Coming from a biochemical background, I initially started working on SMA because I identified SMN, or more specifically a part of the SMN protein called the Tudor domain, as a domain capable of ‘sensing’ a special protein modification termed ‘arginine methylation’. Following this discovery, we reasoned that these ‘methylated’ proteins might represent a major subset of proteins that would stop functioning normally in the absence of SMN in SMA patients, and that studying these proteins might help us gain a better understanding of what SMN does in spinal cord motor neurons and how loss of its activity leads to SMA. Although it started primarily as a scientific question, after I first attended the Annual FSMA, now Cure SMA, Research Conference back in 2002 and met with SMA kids and their families, it became clear to me that I was going to do my best to contribute my expertise towards increasing our fundamental understanding of this disease in the hope that it would help one day in the elaboration of novel therapeutic strategies.
What is your current role in SMA research?
My lab uses biochemical and cellular biology approaches, working with various models of SMA, in order to gain a better understanding of the precise function that SMN plays in spinal cord motor neuron, and how loss of that function leads to the disease. For example, we are trying to identify the other proteins and RNA molecules that SMN interacts with and controls in motor neurons, with the logic that this should give us some insights into what SMN is doing in this cell type. Then, we assess if these SMN interacting partners could represent valid targets that might be easier to manipulate than SMN itself to improve the SMA phenotype.
What do you hope to learn from this research project?
We have discovered that an important regulatory protein (called CARM1) is abnormally over-expressed in SMA muscles. We propose to study how this protein may contribute to the development of the problems that are observed in SMA muscles and postulate that targeting this protein may represent a novel therapeutic strategy to complement existing approaches restoring SMN mainly in spinal cord motor neurons.

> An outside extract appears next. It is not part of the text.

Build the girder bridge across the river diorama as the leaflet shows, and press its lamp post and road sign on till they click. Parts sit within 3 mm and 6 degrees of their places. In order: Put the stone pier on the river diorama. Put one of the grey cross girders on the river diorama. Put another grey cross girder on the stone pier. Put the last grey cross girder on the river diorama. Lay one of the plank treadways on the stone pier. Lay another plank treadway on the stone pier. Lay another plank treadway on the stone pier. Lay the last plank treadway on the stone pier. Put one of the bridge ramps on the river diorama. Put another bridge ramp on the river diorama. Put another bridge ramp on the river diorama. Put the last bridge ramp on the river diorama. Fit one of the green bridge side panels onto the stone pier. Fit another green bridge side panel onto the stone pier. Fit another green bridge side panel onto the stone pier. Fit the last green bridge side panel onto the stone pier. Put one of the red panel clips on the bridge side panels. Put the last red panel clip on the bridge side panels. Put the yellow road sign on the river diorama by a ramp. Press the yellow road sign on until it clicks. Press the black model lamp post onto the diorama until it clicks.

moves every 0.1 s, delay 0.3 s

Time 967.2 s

How will this project work?
We propose to use a series of biochemical, molecular and cellular approaches that will allow us to determine what pathways are affected by the abnormal expression of CARM1 in SMA muscles. We want to learn how these pathways impact normal muscle development and connection of the motor neuron with muscles and muscle function. For those experiments we are using various cell culture and mouse models of SMA, but also validating our results using SMA patient cells to ensure that our findings are relevant to the human condition.
What is the significance of your study?
With the availability of a new therapeutic options that focused on SMN restoration, it is very important to fully understand the role of SMN in all tissues, including skeletal muscle, in order to inform the development of more efficient or combinatorial therapeutic approaches. Since most of the current therapies are aimed at improving motor neuron numbers and function, it is also crucial to ensure that motor neurons can form stable, functional connections with skeletal muscle.
Basic Research Funding
This grant to Dr. Cote is part of $1,150,000 in new basic research funding that we’re currently announcing.
Basic research is the first step in our comprehensive research model. We fund basic research to investigate the biology and cause of SMA, in order to identify the most effective strategies for drug discovery. We also use this funding to develop tools that facilitate SMA research.